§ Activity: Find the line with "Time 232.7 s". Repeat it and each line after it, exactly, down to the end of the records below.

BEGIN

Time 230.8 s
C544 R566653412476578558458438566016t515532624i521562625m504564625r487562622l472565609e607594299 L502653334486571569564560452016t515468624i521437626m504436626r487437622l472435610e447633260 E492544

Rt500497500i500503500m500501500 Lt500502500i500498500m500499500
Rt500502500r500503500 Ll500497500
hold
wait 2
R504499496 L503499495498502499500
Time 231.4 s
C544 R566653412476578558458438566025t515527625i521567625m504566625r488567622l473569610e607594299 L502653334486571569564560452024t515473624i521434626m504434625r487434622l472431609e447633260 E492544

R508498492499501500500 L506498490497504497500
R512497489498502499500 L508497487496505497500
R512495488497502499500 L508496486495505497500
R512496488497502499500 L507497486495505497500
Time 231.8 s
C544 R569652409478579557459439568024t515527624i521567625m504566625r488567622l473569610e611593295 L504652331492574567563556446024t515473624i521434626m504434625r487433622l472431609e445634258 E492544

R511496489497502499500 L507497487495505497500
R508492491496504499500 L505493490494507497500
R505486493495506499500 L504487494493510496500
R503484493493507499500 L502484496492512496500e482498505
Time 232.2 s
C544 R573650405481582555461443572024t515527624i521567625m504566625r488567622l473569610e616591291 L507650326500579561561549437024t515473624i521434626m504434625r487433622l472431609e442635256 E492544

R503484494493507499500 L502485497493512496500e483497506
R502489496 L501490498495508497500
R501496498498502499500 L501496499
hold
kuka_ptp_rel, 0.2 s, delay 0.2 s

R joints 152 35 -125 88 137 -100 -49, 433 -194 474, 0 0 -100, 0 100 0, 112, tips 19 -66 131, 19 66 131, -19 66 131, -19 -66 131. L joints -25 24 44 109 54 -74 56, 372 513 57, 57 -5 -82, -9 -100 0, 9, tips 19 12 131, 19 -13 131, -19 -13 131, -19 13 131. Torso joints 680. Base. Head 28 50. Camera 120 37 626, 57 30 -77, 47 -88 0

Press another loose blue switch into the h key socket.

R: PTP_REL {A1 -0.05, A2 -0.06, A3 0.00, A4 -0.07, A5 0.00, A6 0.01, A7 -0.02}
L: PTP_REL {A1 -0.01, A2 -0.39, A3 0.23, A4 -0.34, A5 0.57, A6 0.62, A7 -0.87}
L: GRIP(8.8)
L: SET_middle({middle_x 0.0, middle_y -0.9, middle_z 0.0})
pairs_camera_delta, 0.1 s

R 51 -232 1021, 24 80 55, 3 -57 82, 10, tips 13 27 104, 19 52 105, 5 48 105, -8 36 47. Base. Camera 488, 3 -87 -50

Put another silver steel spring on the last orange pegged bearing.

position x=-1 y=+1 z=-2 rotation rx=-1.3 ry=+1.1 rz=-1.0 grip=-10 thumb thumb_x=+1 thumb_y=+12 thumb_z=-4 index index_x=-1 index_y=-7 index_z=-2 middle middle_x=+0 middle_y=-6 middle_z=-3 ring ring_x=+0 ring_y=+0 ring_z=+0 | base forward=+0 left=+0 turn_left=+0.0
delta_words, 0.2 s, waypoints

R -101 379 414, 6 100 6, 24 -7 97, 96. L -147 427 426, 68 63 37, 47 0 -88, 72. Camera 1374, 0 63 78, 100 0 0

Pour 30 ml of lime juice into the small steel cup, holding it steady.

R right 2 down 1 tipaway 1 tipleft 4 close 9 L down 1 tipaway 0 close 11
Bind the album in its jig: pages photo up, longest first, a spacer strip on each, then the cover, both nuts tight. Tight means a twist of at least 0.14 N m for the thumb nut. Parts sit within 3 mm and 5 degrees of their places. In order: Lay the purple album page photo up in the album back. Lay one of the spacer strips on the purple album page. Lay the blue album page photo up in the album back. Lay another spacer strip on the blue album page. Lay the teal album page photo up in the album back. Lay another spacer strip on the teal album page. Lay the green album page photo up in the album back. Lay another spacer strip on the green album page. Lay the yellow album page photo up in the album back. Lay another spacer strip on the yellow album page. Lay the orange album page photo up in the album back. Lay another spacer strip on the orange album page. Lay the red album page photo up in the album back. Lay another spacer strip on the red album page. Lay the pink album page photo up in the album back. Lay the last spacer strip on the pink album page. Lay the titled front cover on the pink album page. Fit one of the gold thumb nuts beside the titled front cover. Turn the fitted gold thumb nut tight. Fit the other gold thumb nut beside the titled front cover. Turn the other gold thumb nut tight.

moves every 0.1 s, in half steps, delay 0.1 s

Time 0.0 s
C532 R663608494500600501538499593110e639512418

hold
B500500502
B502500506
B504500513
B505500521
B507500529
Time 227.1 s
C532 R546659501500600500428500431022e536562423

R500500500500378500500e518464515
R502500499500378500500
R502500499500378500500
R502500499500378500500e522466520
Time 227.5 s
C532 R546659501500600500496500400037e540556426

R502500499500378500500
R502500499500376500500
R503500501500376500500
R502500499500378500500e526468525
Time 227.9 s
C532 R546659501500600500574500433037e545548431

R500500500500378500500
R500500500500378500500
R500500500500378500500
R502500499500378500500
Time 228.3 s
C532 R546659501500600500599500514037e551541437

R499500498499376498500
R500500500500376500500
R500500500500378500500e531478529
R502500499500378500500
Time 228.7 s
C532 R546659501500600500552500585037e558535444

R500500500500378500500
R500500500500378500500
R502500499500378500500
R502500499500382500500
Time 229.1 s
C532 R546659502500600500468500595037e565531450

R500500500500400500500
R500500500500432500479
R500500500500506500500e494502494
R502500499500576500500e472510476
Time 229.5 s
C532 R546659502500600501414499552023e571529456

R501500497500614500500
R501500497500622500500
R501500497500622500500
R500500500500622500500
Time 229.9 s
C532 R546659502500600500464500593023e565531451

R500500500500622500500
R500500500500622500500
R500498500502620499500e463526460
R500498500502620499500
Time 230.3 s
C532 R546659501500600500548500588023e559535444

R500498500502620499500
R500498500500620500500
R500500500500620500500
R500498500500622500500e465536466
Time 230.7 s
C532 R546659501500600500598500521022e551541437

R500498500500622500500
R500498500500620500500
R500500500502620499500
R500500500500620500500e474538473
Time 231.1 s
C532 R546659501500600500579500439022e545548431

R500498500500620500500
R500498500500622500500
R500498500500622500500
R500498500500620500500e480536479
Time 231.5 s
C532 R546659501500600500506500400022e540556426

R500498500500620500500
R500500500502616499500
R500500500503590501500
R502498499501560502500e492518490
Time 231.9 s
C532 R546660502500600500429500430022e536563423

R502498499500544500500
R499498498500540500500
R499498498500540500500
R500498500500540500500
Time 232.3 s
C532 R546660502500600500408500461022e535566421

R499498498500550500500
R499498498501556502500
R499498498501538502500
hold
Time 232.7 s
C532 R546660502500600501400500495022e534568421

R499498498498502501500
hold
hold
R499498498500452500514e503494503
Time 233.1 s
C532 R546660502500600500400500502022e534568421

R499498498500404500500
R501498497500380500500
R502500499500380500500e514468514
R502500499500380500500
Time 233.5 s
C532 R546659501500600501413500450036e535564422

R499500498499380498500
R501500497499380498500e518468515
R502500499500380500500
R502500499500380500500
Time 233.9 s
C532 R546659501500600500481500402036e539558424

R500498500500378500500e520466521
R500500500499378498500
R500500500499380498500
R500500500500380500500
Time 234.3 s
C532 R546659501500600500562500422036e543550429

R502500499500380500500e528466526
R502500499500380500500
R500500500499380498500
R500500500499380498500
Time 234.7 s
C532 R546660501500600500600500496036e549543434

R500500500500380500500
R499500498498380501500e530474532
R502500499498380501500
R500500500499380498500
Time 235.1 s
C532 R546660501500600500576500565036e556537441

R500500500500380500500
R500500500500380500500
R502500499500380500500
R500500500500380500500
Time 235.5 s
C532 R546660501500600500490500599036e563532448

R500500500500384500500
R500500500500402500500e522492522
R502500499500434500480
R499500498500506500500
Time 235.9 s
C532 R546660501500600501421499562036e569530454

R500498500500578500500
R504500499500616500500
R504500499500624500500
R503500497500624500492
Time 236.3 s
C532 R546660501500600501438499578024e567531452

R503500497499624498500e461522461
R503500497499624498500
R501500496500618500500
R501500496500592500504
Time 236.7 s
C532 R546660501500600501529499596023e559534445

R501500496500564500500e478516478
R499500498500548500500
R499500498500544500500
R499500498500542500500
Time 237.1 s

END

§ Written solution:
Time 232.7 s
C532 R546660502500600501400500495022e534568421

R499498498498502501500
hold
hold
R499498498500452500514e503494503
Time 233.1 s
C532 R546660502500600500400500502022e534568421

R499498498500404500500
R501498497500380500500
R502500499500380500500e514468514
R502500499500380500500
Time 233.5 s
C532 R546659501500600501413500450036e535564422

R499500498499380498500
R501500497499380498500e518468515
R502500499500380500500
R502500499500380500500
Time 233.9 s
C532 R546659501500600500481500402036e539558424

R500498500500378500500e520466521
R500500500499378498500
R500500500499380498500
R500500500500380500500
Time 234.3 s
C532 R546659501500600500562500422036e543550429

R502500499500380500500e528466526
R502500499500380500500
R500500500499380498500
R500500500499380498500
Time 234.7 s
C532 R546660501500600500600500496036e549543434

R500500500500380500500
R499500498498380501500e530474532
R502500499498380501500
R500500500499380498500
Time 235.1 s
C532 R546660501500600500576500565036e556537441

R500500500500380500500
R500500500500380500500
R502500499500380500500
R500500500500380500500
Time 235.5 s
C532 R546660501500600500490500599036e563532448

R500500500500384500500
R500500500500402500500e522492522
R502500499500434500480
R499500498500506500500
Time 235.9 s
C532 R546660501500600501421499562036e569530454

R500498500500578500500
R504500499500616500500
R504500499500624500500
R503500497500624500492
Time 236.3 s
C532 R546660501500600501438499578024e567531452

R503500497499624498500e461522461
R503500497499624498500
R501500496500618500500
R501500496500592500504
Time 236.7 s
C532 R546660501500600501529499596023e559534445

R501500496500564500500e478516478
R499500498500548500500
R499500498500544500500
R499500498500542500500
Time 237.1 s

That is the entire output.